The lift hummed softly as it propelled Dezmara into the heights of the Tolocnium Palace. She couldn’t be certain, but it felt like she was moving at incredible speed, and she knew she didn’t have much time to formulate a plan. She’d have to wing it. Dezmara took a deep breath to ready herself as the indicator above her flashed to announce the approach of the elevator’s only destination—Fellini’s living quarters. The doors opened and she pressed the control panel button that would keep them that way then stepped out into the hall.
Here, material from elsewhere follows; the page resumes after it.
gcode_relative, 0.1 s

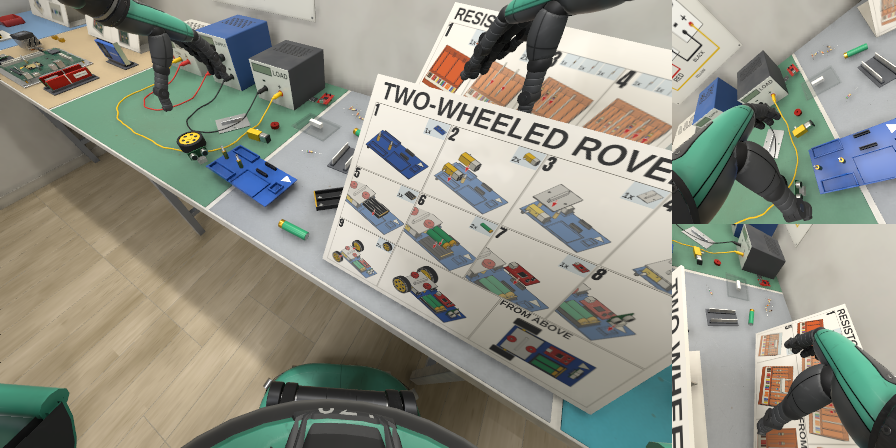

/> Dezmara quickly sized up the sentries at the left end of the corridor as she rounded to face the elevator again. She put one hand on the back of her neck and the other on her hip in her best ‘hmmm, I wonder what’s goin’ on here’ act before leaning back inside and punching in commands to lower the lift a few feet. She straightened back into the hallway and watched as the car dropped below the level of the floor and stopped, exposing a thick cable secured to its top by a large nut. She stepped into the shaft, pulled the wrench from her holster, and adjusted the opening to fit around the multi-faceted collar. She put the wrench in place and then made several loud, distressed grunts as if straining to loosen it.
Dezmara pretended to struggle several more times to make sure the next phase of her plan was believable. “Goddam piece of junk!” she hollered and then poked her head around the doorframe. “Excuse me. Could one of you come an’ give me a hand? I can’t seem to knock this damn thing loose!” One of the guards snorted smugly as if to say that a stronger man, such as himself, could certainly get the job done, and he strutted down the hall. He rounded the corner to assist the weakling engineer, but he never got to prove his might. The bottom of Dezmara’s boot whipped up in a wicked side kick that crushed his throat. The thug clutched his neck with both hands and fell to his knees. Dezmara leaned into the top half of his body to keep it from crashing to the deck. He let out a few choking sounds that were muffled in the cavern of the elevator shaft. Dezmara quickly turned off the voice-veil and gave a couple of deep grunts to cover up the noises. “See, not as easy as you thought, now, is it?!” she said, turning the electronic voice back on. “I think you almost have it!”